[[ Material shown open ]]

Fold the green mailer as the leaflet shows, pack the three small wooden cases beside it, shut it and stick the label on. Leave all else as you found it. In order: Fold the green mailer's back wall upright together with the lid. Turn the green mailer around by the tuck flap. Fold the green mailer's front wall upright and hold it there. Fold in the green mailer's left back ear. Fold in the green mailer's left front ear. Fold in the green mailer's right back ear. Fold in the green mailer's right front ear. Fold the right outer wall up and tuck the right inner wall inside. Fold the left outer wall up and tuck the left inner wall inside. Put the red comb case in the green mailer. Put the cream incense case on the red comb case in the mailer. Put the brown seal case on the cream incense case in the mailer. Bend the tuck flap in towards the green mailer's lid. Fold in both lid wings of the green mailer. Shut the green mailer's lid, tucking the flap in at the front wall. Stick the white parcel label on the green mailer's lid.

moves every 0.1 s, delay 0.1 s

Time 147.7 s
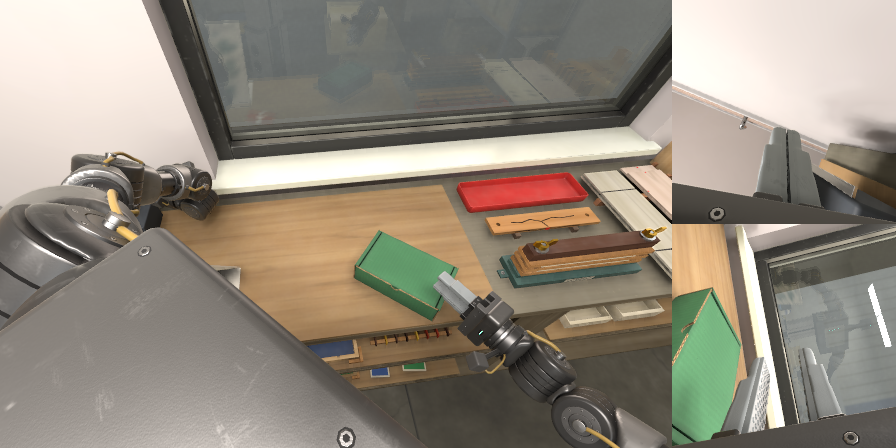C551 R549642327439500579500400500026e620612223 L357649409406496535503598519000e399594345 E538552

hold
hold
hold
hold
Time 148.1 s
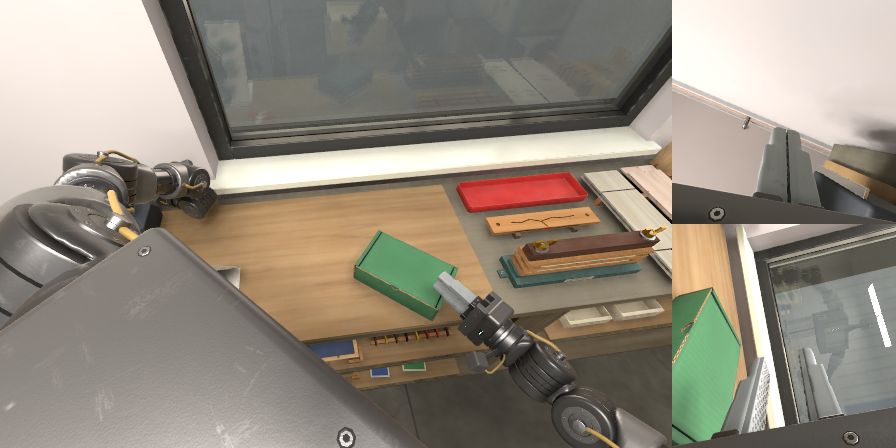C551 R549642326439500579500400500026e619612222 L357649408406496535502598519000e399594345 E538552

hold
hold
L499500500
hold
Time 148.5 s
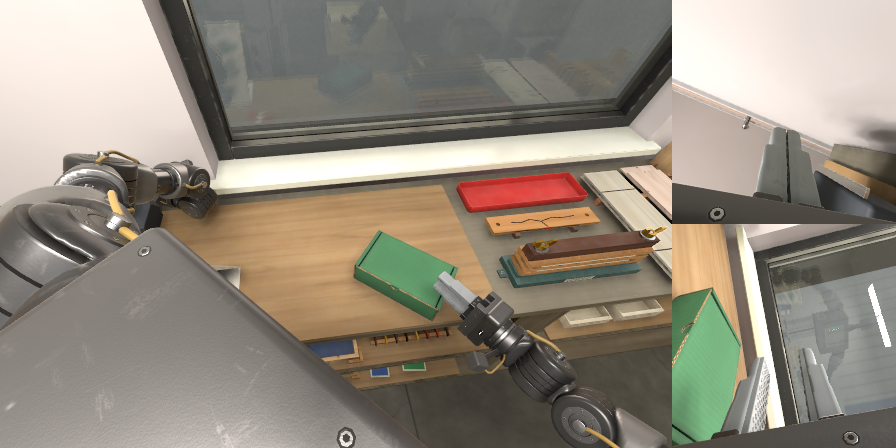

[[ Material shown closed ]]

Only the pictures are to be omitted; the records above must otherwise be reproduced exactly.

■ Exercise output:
Fold the green mailer as the leaflet shows, pack the three small wooden cases beside it, shut it and stick the label on. Leave all else as you found it. In order: Fold the green mailer's back wall upright together with the lid. Turn the green mailer around by the tuck flap. Fold the green mailer's front wall upright and hold it there. Fold in the green mailer's left back ear. Fold in the green mailer's left front ear. Fold in the green mailer's right back ear. Fold in the green mailer's right front ear. Fold the right outer wall up and tuck the right inner wall inside. Fold the left outer wall up and tuck the left inner wall inside. Put the red comb case in the green mailer. Put the cream incense case on the red comb case in the mailer. Put the brown seal case on the cream incense case in the mailer. Bend the tuck flap in towards the green mailer's lid. Fold in both lid wings of the green mailer. Shut the green mailer's lid, tucking the flap in at the front wall. Stick the white parcel label on the green mailer's lid.

moves every 0.1 s, delay 0.1 s

Time 147.7 s
C551 R549642327439500579500400500026e620612223 L357649409406496535503598519000e399594345 E538552

hold
hold
hold
hold
Time 148.1 s
C551 R549642326439500579500400500026e619612222 L357649408406496535502598519000e399594345 E538552

hold
hold
L499500500
hold
Time 148.5 s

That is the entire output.